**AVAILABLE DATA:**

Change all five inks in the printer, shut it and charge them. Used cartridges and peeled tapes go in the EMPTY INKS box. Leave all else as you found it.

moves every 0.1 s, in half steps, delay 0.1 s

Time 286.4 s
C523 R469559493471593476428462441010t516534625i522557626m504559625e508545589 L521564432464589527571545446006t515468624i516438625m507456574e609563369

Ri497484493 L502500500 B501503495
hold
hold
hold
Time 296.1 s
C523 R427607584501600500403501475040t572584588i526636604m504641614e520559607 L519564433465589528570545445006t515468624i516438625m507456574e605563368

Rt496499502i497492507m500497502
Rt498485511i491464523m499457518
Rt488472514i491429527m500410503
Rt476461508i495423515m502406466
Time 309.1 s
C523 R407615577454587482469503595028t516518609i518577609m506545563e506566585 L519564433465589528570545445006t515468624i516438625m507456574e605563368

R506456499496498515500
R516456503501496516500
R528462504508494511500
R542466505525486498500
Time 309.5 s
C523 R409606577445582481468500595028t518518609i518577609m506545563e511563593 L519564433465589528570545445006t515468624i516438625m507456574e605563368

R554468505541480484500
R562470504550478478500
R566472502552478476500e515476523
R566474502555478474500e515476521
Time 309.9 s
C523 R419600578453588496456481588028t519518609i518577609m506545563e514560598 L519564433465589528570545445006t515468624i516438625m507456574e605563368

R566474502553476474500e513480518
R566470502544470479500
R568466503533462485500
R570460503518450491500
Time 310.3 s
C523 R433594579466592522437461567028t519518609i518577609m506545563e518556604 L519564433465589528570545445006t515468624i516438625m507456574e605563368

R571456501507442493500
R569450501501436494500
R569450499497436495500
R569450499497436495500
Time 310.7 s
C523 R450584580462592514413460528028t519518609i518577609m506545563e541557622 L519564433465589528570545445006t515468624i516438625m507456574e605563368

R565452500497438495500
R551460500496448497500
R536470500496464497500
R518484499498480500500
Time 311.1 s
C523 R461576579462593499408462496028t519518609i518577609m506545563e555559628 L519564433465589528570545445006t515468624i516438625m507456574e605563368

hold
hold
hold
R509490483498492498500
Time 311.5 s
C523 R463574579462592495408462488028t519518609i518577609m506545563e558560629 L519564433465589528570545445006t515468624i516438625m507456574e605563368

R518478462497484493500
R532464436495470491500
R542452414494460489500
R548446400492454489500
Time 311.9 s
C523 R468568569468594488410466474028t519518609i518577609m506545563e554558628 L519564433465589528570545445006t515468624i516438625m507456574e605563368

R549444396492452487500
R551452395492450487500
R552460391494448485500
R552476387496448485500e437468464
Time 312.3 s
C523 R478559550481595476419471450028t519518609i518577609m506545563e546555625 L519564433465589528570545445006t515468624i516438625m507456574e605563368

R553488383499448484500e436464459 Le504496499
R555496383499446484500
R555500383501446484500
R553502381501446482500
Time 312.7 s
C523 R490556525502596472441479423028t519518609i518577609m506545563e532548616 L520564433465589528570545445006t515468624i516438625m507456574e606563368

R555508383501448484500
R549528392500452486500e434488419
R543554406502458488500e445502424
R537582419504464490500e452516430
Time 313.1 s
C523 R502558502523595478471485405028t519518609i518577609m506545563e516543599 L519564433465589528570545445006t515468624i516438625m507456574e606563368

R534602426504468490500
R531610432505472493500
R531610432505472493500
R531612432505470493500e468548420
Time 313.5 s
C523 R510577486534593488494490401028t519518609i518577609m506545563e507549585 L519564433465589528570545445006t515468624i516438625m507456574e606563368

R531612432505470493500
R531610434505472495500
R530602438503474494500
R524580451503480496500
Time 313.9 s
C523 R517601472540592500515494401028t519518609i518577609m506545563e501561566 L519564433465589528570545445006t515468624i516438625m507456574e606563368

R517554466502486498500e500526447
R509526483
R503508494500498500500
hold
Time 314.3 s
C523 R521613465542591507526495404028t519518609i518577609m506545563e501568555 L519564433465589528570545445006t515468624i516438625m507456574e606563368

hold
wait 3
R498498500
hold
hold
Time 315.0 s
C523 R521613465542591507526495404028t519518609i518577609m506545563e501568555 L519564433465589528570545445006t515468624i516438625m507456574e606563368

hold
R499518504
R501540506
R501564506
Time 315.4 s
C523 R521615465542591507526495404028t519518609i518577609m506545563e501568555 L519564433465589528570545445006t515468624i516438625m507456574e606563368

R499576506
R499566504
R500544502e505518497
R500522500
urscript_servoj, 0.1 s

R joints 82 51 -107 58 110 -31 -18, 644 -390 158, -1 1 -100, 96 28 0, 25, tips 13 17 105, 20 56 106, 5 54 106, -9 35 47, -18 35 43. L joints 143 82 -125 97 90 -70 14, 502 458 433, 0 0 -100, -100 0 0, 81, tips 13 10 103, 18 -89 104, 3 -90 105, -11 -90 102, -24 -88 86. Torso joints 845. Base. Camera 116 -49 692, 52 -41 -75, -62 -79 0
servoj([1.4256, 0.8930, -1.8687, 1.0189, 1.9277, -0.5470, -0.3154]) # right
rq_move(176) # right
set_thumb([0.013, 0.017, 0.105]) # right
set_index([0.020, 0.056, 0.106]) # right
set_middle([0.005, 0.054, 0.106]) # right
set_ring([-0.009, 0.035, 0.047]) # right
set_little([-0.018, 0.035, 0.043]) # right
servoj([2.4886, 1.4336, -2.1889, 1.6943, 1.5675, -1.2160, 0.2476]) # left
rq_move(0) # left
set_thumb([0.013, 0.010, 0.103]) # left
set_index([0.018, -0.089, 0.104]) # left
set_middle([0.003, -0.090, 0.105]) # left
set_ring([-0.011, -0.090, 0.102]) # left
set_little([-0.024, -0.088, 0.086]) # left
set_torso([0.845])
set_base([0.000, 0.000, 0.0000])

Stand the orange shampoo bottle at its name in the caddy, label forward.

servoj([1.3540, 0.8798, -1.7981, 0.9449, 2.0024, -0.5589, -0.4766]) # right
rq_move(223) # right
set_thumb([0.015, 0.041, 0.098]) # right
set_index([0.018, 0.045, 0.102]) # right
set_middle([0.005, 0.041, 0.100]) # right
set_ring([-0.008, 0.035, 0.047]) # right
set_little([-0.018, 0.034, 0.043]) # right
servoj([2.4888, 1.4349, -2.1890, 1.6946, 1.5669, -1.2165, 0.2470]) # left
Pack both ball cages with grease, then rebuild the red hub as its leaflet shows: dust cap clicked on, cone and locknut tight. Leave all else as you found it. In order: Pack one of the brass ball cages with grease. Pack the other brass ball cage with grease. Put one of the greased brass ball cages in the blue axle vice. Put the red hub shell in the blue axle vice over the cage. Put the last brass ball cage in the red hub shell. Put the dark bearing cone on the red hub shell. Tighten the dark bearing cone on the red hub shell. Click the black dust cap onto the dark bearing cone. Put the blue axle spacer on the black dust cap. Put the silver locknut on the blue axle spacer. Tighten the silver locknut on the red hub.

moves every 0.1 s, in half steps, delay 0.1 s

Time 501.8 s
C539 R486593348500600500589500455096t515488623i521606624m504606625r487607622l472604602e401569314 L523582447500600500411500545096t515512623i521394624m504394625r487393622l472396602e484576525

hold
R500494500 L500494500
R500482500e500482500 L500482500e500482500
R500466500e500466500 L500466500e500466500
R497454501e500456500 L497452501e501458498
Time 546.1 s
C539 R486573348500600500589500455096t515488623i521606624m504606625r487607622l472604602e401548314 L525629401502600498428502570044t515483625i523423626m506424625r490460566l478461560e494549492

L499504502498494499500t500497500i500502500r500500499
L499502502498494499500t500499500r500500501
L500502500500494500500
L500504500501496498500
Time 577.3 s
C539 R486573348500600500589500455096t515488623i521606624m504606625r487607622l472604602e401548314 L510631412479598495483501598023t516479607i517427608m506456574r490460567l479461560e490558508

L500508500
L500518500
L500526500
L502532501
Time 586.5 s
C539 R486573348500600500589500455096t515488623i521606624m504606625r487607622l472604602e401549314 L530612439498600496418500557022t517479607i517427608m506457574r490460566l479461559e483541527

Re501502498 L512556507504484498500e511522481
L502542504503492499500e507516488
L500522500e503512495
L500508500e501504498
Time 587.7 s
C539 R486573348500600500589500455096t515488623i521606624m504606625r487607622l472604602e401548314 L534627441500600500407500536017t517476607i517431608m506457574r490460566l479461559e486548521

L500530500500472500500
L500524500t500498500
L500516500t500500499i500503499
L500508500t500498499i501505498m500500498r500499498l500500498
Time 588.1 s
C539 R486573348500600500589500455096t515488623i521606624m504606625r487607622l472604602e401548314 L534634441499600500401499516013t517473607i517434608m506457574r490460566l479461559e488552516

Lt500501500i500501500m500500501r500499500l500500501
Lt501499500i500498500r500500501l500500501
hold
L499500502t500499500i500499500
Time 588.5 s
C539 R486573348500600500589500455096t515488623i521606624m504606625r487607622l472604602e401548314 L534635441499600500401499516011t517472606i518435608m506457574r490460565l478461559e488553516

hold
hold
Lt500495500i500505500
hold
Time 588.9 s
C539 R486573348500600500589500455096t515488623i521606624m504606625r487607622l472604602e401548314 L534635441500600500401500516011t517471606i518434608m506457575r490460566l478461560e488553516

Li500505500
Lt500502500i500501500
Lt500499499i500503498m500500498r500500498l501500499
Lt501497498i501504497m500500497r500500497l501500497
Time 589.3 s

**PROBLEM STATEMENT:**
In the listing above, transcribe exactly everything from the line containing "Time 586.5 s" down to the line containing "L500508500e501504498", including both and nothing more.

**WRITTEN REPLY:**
Time 586.5 s
C539 R486573348500600500589500455096t515488623i521606624m504606625r487607622l472604602e401549314 L530612439498600496418500557022t517479607i517427608m506457574r490460566l479461559e483541527

Re501502498 L512556507504484498500e511522481
L502542504503492499500e507516488
L500522500e503512495
L500508500e501504498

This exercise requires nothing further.